In resolving the conflict between claimant's hearing testimony and all other evidence before it, the Board chose to rely upon the rankest of hearsay testimony given by an interested party who lacked any personal knowledge of the subject matter of her testimony and to reject detailed, consistent first-hand testimony given by witnesses with absolutely no motive to prevaricate. In fact, the testimony by Bernstein and Coleman was adduced at Bernstein's criminal trial, when neither had any idea of the significance of their statements concerning Bernstein's relationship to HRT. Further, on the issue of Bernstein's involvement with HRT, claimant herself relied upon and deferred to Coleman. Nonetheless, the Board chose to accept claimant's testimony and implicitly reject Coleman's. As for the Board's finding that Bernstein went to decedent's office to discuss HRT's bankruptcy, we need merely note that the clear, uncontradicted evidence indicated that the subject matter of the conversation was decedent's personal bankruptcy, a matter having no discernible connection to HRT.
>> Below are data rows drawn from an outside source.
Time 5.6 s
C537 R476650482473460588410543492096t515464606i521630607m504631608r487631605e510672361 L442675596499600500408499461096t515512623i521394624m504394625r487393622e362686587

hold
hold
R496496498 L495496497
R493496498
Based upon the foregoing, we conclude that the Board's determination is arbitrary and should be annulled for lack of substantial evidence to support it (see, Matter of Compo v. Perales, 76 N.Y.2d 948, 563 N.Y.S.2d 719, 565 N.E.2d 468; Matter of Kopec v. Buffalo Brake Beam-Acme Steel & Malleable Iron Works, 304 N.Y. 65, 106 N.E.2d 12, supra; Matter of Newton v. County of Erie, 7 A.D.2d 29, 32, 180 N.Y.S.2d 163). We also note that, notwithstanding the abolition of the so-called legal residuum rule (see, People ex rel. Vega v. Smith, 66 N.Y.2d 130, 139, 495 N.Y.S.2d 332, 485 N.E.2d 997), an administrative determination based entirely upon hearsay evidence will be sustained only if that hearsay is “sufficiently reliable” (Matter of Abdur-Raheem v. Mann, 85 N.Y.2d 113, 119, 623 N.Y.S.2d 758, 647 N.E.2d 1266; see, Matter of Diehsner v. Schenectady City School Dist., 152 A.D.2d 796, 797, 543 N.Y.S.2d 576). In our view, the present record supports no such finding.
ORDERED that the decision is reversed, without costs, and claim dismissed.
MIKOLL, J.P., and WHITE, YESAWICH and SPAIN, JJ., concur.